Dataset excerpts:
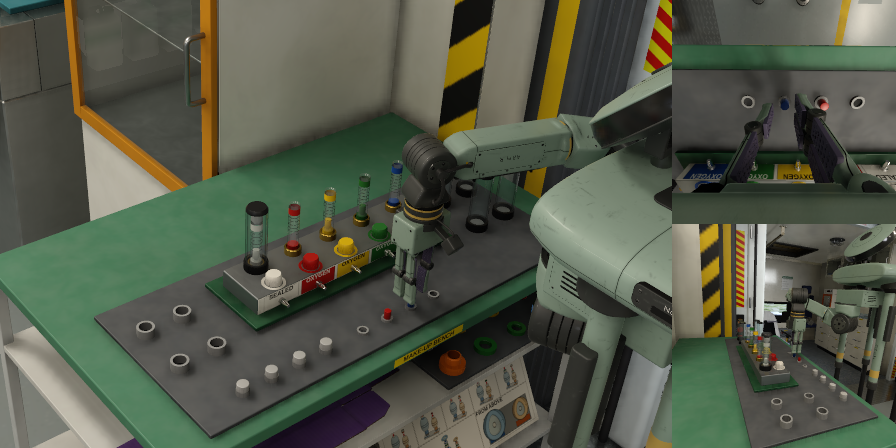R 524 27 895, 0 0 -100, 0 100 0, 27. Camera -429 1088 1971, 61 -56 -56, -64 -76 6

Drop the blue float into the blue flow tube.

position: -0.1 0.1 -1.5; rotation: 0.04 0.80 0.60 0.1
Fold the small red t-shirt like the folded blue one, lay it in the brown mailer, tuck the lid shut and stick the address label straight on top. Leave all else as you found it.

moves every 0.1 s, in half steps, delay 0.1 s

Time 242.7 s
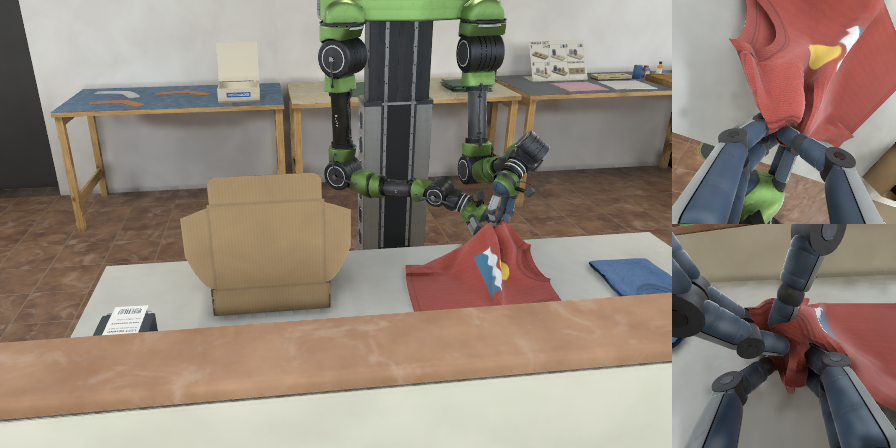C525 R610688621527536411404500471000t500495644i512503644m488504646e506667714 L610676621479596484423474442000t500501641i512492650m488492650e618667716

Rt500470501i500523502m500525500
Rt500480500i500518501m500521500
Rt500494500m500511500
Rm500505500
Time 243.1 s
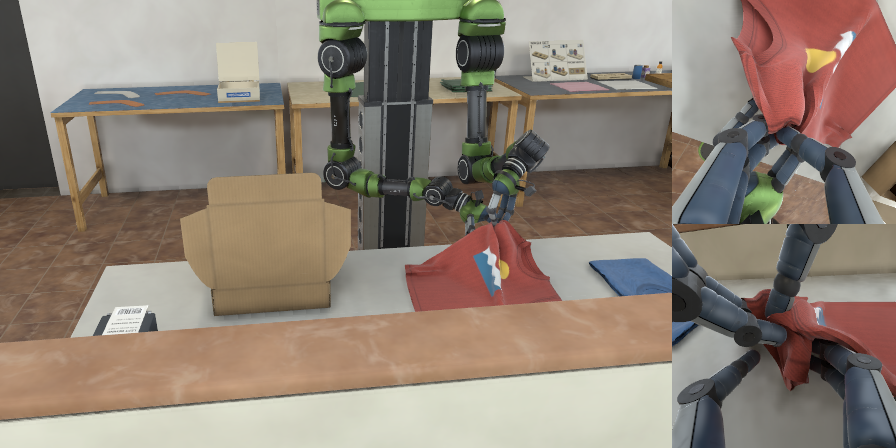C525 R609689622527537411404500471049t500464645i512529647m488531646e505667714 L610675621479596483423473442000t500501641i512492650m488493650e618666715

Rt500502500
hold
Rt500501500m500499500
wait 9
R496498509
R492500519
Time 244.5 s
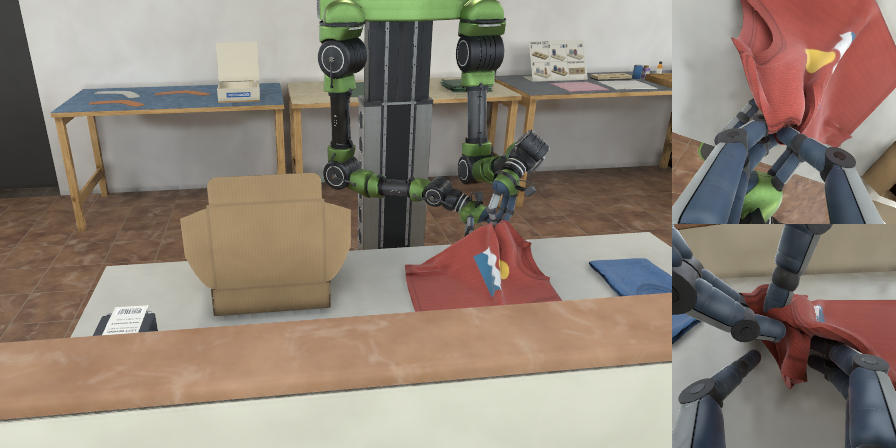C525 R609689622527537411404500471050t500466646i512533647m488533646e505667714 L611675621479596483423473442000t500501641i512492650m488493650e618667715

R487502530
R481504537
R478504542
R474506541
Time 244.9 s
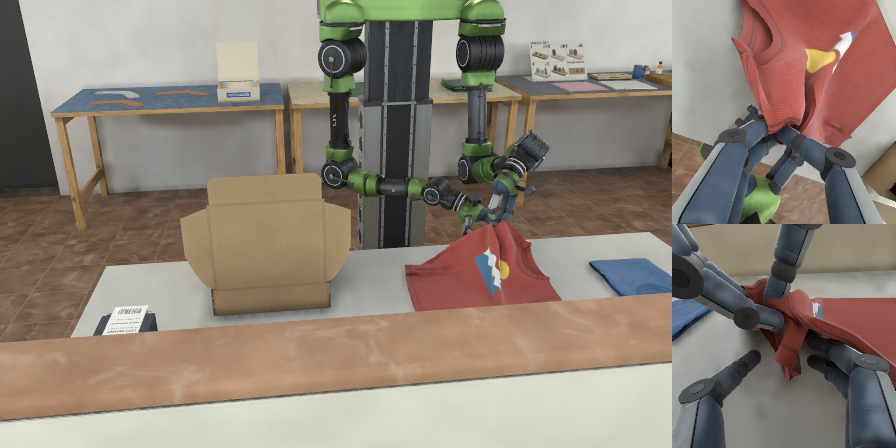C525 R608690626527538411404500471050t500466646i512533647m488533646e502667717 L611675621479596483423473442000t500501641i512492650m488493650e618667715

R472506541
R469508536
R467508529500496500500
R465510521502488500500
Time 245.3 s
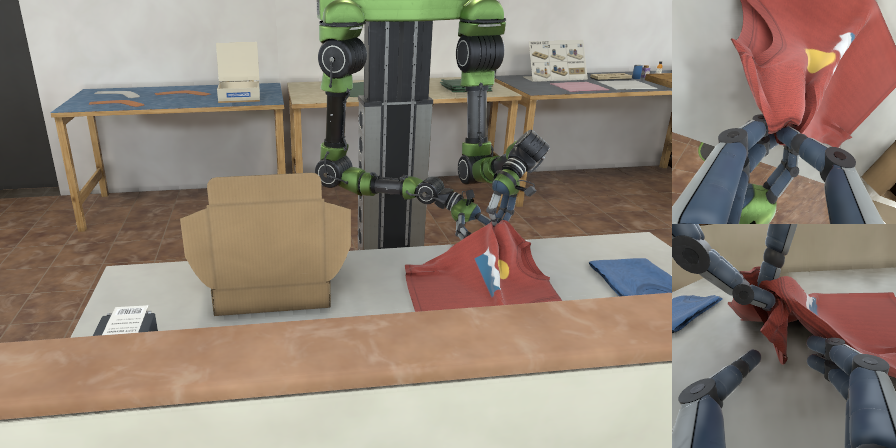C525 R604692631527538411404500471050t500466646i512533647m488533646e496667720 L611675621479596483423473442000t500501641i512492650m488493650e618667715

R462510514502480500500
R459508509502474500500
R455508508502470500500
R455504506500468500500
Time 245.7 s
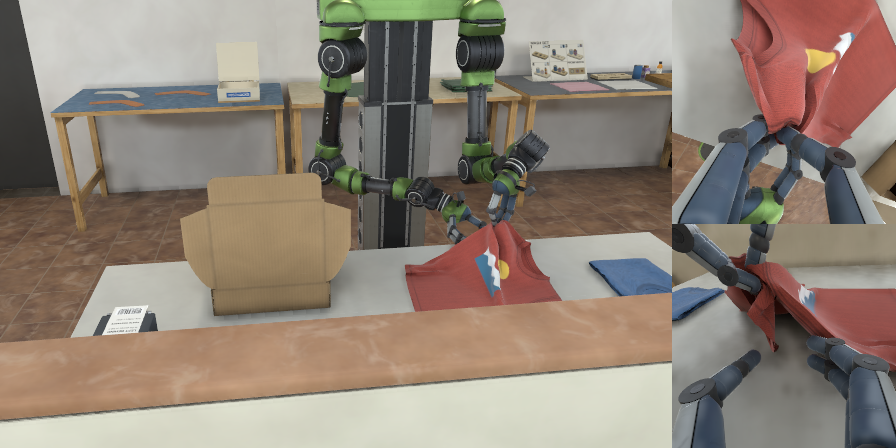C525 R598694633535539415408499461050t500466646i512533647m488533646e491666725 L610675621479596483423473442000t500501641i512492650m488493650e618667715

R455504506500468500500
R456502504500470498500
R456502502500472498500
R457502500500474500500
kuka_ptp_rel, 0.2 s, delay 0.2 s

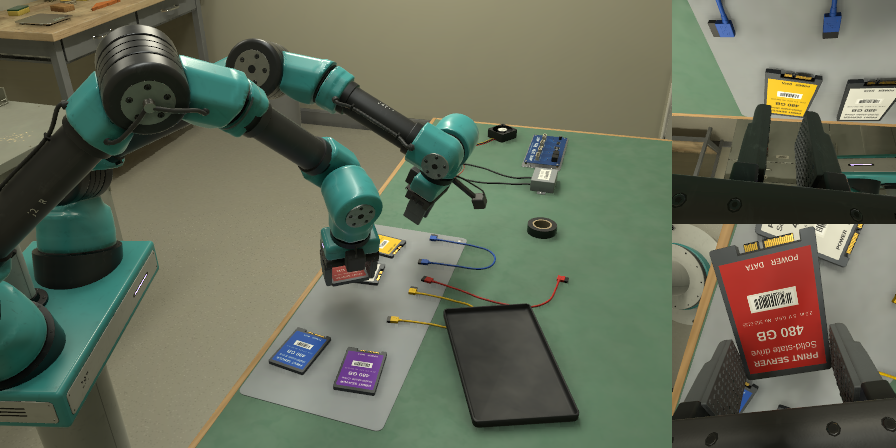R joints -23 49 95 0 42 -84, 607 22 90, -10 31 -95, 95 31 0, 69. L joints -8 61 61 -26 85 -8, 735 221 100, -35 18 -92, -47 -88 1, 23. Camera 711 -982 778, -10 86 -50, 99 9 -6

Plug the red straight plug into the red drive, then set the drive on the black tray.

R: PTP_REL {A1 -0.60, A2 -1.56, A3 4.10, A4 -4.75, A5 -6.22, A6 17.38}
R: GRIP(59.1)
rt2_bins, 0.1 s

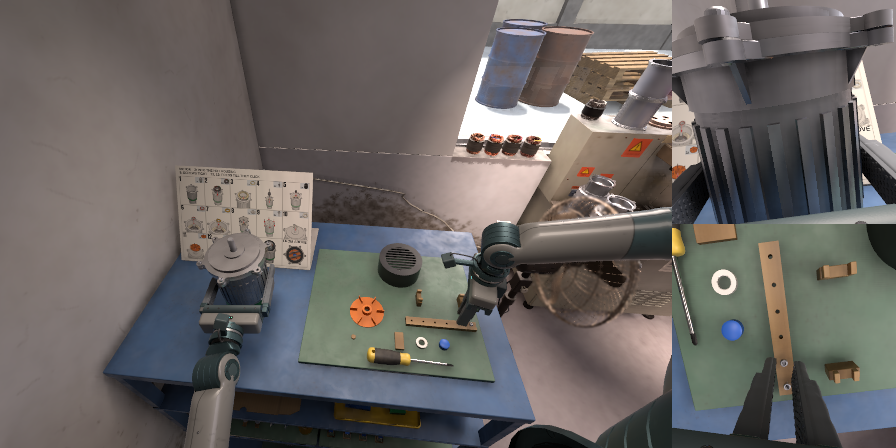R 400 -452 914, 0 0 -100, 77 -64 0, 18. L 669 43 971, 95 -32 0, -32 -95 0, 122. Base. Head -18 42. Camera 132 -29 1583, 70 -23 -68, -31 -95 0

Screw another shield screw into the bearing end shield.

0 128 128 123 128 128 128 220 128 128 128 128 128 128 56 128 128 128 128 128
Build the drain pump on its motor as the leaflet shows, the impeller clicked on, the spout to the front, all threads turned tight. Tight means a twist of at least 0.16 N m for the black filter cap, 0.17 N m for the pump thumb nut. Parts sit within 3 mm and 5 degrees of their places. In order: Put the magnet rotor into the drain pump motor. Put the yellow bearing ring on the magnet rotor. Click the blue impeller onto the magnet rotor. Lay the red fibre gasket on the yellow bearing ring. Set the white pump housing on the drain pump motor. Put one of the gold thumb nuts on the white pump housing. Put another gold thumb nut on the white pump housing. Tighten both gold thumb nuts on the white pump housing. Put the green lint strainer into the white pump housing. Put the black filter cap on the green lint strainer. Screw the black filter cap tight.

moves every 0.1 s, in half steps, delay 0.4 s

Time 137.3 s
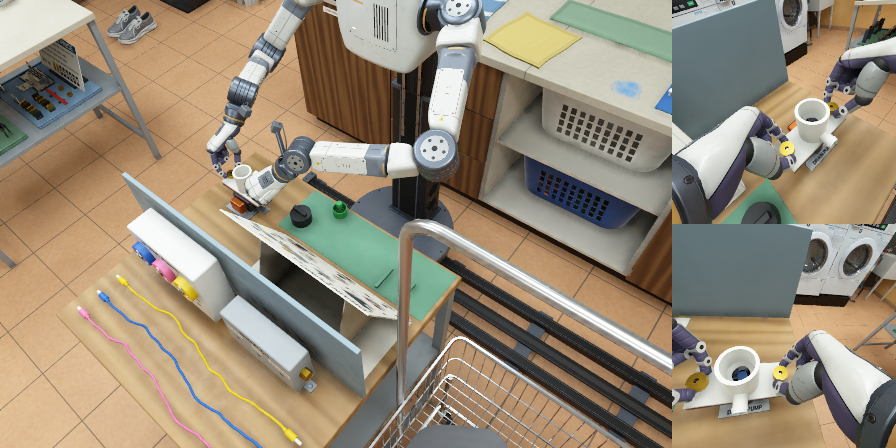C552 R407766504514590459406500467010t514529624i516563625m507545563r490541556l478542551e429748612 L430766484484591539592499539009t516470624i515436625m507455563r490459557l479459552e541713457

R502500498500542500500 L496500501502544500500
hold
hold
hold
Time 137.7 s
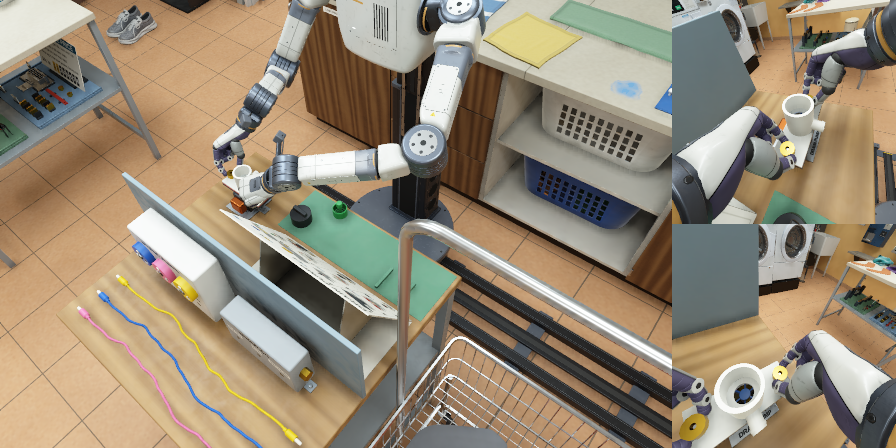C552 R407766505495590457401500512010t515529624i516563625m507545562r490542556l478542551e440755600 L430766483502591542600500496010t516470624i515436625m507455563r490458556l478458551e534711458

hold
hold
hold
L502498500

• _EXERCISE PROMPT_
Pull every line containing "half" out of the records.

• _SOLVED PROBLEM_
moves every 0.1 s, in half steps, delay 0.1 s
moves every 0.1 s, in half steps, delay 0.4 s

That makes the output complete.